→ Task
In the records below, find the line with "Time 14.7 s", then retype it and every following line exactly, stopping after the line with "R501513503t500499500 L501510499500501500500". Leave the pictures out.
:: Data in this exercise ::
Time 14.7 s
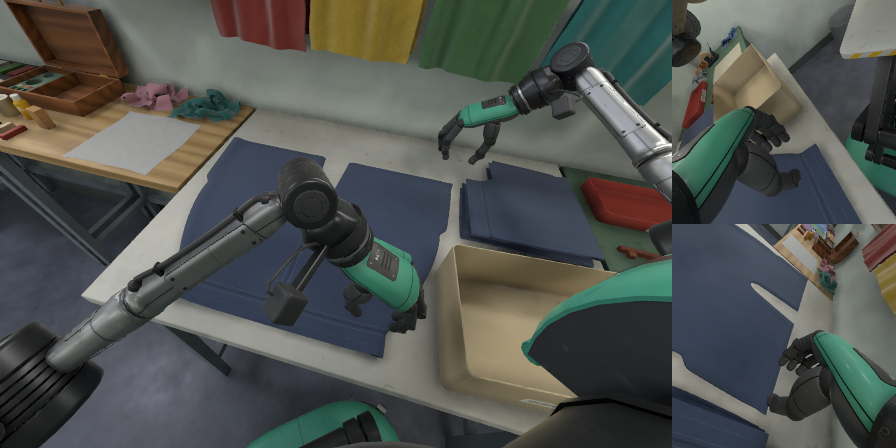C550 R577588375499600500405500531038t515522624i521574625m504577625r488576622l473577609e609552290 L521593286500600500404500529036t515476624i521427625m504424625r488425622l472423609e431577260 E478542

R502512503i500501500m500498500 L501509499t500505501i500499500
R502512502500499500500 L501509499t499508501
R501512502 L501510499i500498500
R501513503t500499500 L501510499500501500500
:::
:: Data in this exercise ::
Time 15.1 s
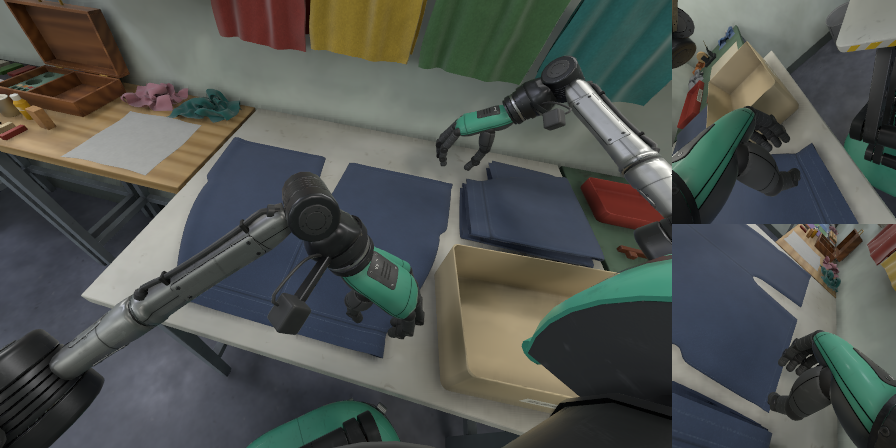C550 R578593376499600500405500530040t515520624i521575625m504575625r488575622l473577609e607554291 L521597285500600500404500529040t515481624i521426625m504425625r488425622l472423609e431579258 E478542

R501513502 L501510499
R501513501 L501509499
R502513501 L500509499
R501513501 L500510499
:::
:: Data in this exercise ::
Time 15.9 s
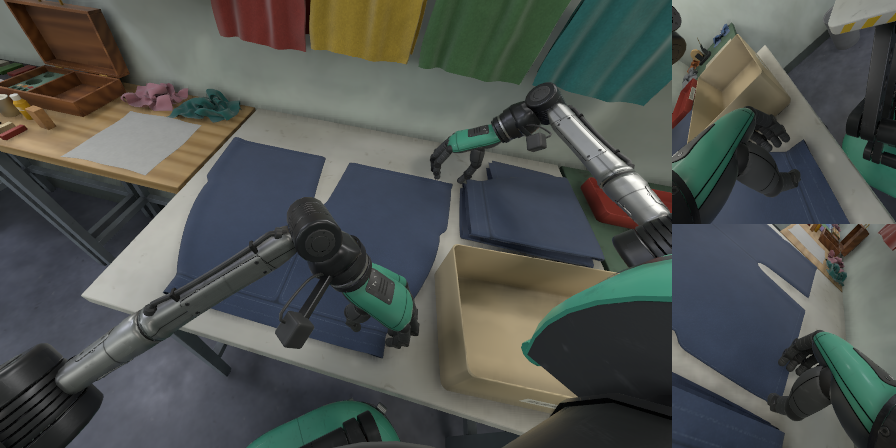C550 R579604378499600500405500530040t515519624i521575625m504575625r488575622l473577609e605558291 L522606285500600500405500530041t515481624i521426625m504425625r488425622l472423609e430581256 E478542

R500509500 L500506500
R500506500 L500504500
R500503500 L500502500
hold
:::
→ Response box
Time 14.7 s
C550 R577588375499600500405500531038t515522624i521574625m504577625r488576622l473577609e609552290 L521593286500600500404500529036t515476624i521427625m504424625r488425622l472423609e431577260 E478542

R502512503i500501500m500498500 L501509499t500505501i500499500
R502512502500499500500 L501509499t499508501
R501512502 L501510499i500498500
R501513503t500499500 L501510499500501500500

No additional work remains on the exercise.